Write “The Rain Drops Splatter”

Crisp clear mornings washed bright by rain don’t happen often in Colorado. The dawn of a new day after a rain here often means dirt will blow, or some other gray phenomenon will be coming our way before the day’s end. Not pessimism, just simply the way the rain works in Colorado. There aren’t many rainy days.

As a teenager, we spent many summers in the midwest where rain was more common and I learned that I really enjoyed a good rain storm. Many of my journals those summer days began with “the rain drizzled down the window” and talked about weather systems I longed for back home. “Thunder rumbled and rolled across Michigan, ripping through the forested land like a new plow, laboring under rain laden gray clouds.” Could provide for hours of writing a description of storms rolling slowly overhead as I curled on the top bunk of our family motorhome with my paper and pen a handy friend.

Those journals, today, provide the basis for many of my stories, the gifted purple prose capturing an audience and grabbing my attention as I lead into character ridden stories of adventure and mystery. No more could I turn away from those descriptions than I could put down my pen to write no more. To breath is to write.

One rainy afternoon, I’d left my journal open on the dinette table and Grandma entered the motorhome for a nap. She’d settled into one side of the dinette while I focused on a sketch I’d been working on most of the day, to illustrate one of my stories. The hours passed and I heard Grandma sniffle. I looked past my illustration to see her wipe a tear from her eye.

“What’s wrong?” I asked, putting down my pen to go check on her.

“Write, “the rain drops splatter” here and your story is perfect.” She pointed to a phrase where I’d said, “the rain drops dance.”

“Why can’t they dance?” I asked, looking through the rest of the story.

“Rain drops can’t dance, it’s wrong. People dance when they’re all drunked up on liquor.” She answered, closing her eyes to rest.

The conversation was over, but I looked closely at the story I’d written. She’d used my pen to correct a few words, but not ‘dance’ she’d left it for me to correct.

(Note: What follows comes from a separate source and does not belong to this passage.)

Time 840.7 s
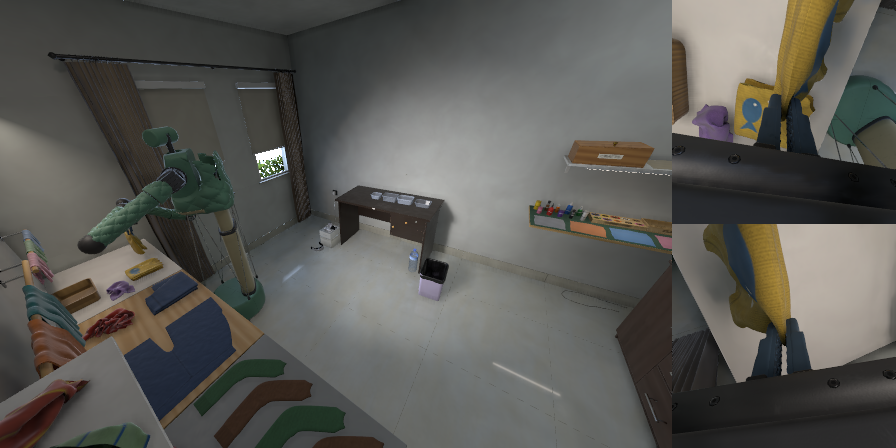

I marked through the word ‘dance’ and wrote above it “splatter” before I left the motorhome. Grandma took her afternoon nap and I went off to play. The days grew long and many, we didn’t get home for almost six weeks that trip. She spent her afternoons reading through my journal and correcting my grammar. In the margin on one short article about the sunset, she wrote the word, “mystical”. In another margin, she wrote “I dreamed of a sunset such as this, the days were long and bitter cold. Daddy (the name she always used to refer to my grandfather) said we’d had too much winter and it was time for heat. That night under the cover of another snow storm I dreamed of a sun so hot in the western sky that the snow melted. We awakened to dry land and green shoots coming through the sod. My dream came true.”

Those summers were nearly thirty-five years ago, but I remember them like they were yesterday. My journals keep the memories fresh, and the pictures I see when I close my eyes are priceless and cannot be replaced.

Tonight, I’m watching the rain hit the window, not a lot, just a drop or two, but I think “the rain drops splatter”.